Стоп, подумал Джонни. На борту у скрр-иии нет никаких репортеров Би-би-си. Точно! Они бы сказали. Из Си-эн-эн там вроде тоже никого не было…
Картина изменилась. На экране появилась палатка. Перед большущей копией предыдущей карты стоял здоровенный дядька.
Появился звук. Дядька говорил:
— …этот Джонни? Он не боец. Не политик. Стоит делу принять крутой оборот — он в кусты. Он не держит слово. А в общем, что ж, он славный малый…
— Неправда! — крикнул Джонни.
— Да? — сказал голос у него за спиной.
Он оглянулся не сразу. Судя по всему, голос шел из его кресла. А это было еще невозможнее, чем скрр-иии по телевизору. В это кресло
Однако Капитан сидела в нем. И чувствовала себя вполне уютно.
До сих пор Джонни видел только ее голову и только на экране. Сейчас он увидел, что в длину Капитан достигает двух метров, но очень тонка и больше походит на змею с лапами, чем на аллигатора или тритона. Примерно на середине туловища помещались две пары толстых тяжелых лап, а в верхней его части — две пары лап потоньше и очень сложные плечи. Капитан была в коричневом комбинезоне, а то, что не скрывала материя, — голова, все восемь лап и большая часть хвоста — отливало золотистой бронзой и было покрыто очень мелкой чешуей.

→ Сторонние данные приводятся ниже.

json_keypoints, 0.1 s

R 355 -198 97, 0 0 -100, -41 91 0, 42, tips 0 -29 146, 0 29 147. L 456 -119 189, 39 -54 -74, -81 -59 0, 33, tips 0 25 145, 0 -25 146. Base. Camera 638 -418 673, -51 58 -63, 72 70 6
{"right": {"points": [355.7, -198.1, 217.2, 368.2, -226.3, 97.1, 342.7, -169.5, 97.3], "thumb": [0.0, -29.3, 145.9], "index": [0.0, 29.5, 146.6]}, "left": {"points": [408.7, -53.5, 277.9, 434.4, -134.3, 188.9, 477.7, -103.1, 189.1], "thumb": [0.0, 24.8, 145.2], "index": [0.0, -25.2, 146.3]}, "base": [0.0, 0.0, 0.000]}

— Если вы припарковались на улице, то миссис Кэннок из дома напротив устроит жуткий скандал, — сказал Джонни. — Она заводится, даже когда папа ставит там машину, а ведь в машине и тысячи метров не будет. Это, наверное, галлюцинация, да?
— Разумеется, — ответила Капитан. — Вряд ли игровое и реальное пространство сообщаются где- нибудь вне твоего сознания.
— Однажды я смотрел фильм про звездолет, который мог попадать в любую точку Вселенной через лазейки в пространстве, — вспомнил Джонни. — Выходит, у меня в голове
Капитан пожала плечами. При четырех верхних конечностях это выглядело чрезвычайно незаурядно.
— Погляди-ка сюда, — сказала она. — Смотри.
Она показала на экран. Там виднелись звезды и вдалеке — точка. Точка очень быстро росла.
— По-моему, я ее узнаю, — сказал Джонни. — Это один из ваших кораблей. Такие бывают на седьмом уровне, да?
— Я думаю, это скоро станет не важно, — спокойно ответила Капитан.
Корабль улетал от камеры. Но его дюзы все увеличивались. По-видимому, камера была установлена на…
— …ракете? — слабым голосом предположил Джонни.
Он вспомнил мертвую армаду Космических Захватчиков, безостановочно вращающуюся в ледяной пустоте среди виртуальных звезд.
— Ничего не хочу знать, — решительно объявил он. — Не хочу слышать, сколько скрр-иии там было на борту. Не хочу знать, что там произо…
— Еще бы, — кивнула Капитан.
— Я не виноват! Я не виноват, что люди так устроены!
— Конечно нет.
У Капитана была отвратительная манера говорить рассудительно.
— Нас атакуют, — пояснила она. — Земляне атакуют нас. Несмотря на то что мы сдались.
— Да, но вы сдались только мне, — возразил Джонни. — А я — это всего лишь я. Это совсем не то же самое, что сдаться, к примеру, правительству. Я никто.
— Напротив, — не согласилась Капитан. — Ты — спаситель цивилизации. Ты — единственное, что стоит между твоей родной планетой и забвением. Ты — последняя надежда.